OPTION B: (which you are suggesting)
 Changing the default behavior of the Test Driver to "abort" the current Thread when one of its <TestAssertion>s fails means that the subsequent <Join> operation reference that <Thread> 
 MUST also "abort" ITS parent <Thread> if it is not satisfied ( since we are in essence saying that a failed <TestAssertion> "failed/aborted" its container <Thread>.. and that the subsequent <Join> may not be possible
..depending upon whether it is an <AndJoin> or <OrJoin>). "Aborting" based upon the <Join> result makes sense, and would allow for the logic of OPTION A to "bubble up" through the
<Thread> hierarchy, ultimately achieving the same result.
For example, a <Thread> that listens for any received Error messages and finds one "aborts" if its <TestAssertion> (which verifies any received Error messages) fails.
Therefore the subsequent <AndJoin> fails.

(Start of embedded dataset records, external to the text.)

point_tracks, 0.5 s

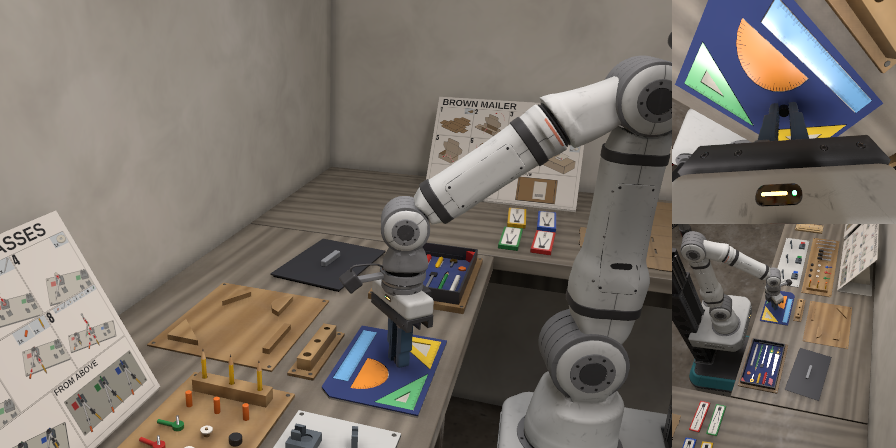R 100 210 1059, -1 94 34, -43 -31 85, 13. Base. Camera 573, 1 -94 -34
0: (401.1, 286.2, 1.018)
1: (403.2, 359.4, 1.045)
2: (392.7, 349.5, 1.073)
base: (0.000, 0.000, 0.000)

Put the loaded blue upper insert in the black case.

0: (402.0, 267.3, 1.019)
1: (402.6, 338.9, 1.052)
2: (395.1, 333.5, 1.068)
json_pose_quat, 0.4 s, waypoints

Expanding upon that, the <AndJoin> could "abort" its container <Thread> .. and continue (aborting) up the execution tree until either no
<Join> is possible (exit/fail) or some possible continuation of execution flow is possible (based upon a satisfied  <OrJoin>). 

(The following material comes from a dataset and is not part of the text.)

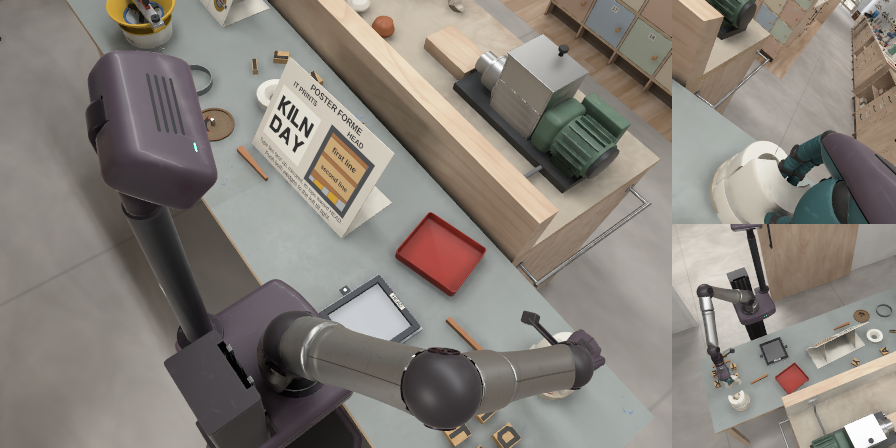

This is very similar to my initial proposal for a "cascading boolean chain" of  <Thread> results, where the boolean result of a lower <Thread> would "bubble" up the <Thread> hierarchy
and execution would either continue or fail based upon logic flow. Here we are using <Join> as the determining operation for continued execution.
If we choose this approach, then section 7.1 MUST be re-written to show this change in logic.  My latest revision does not reflect this approach.
Additional rules would be:
If a <TestAssertion> fails in the "main" <Thread> ( which is <TestCase> ), then final <TestCase> result is "fail".. because the implicit <Join> of the main <Thread> is not possible.. since
that <Thread> is "aborted".
Failure of a <TestAssertion> in a serial <Thread> (i.e. a <Thread> declaration with an implied <Split><Join>) follows the same logic.  The "serial" <Thread> is aborted, and therefore its parent
<Thread> is also aborted ( since the implicit <Join> will fail).
This means that <Abort> MUST exist as an implicit (and therefore, I would guess "explicit" as well) operation for the Test Framework.  You had suggested removing it and only keeping <Return>.. which is the
symmetric opposite of <Abort>.  We can't do any of this without <Abort>.
My only concern with option B is based upon traceability of conformance/interoperability failure. We MUST be able to trace exactly
where the testing failure occured.  By eliminating "exit/fail" as the default behavior for a failed <TestAssertion> , we MUST be able to trace back to that failed <TestAssertion> which triggered the <Abort>.
  In the case of an <OrJoin>.. an <Abort> can actually happen in multiple <Thread>s. So there are multiple points of test failure.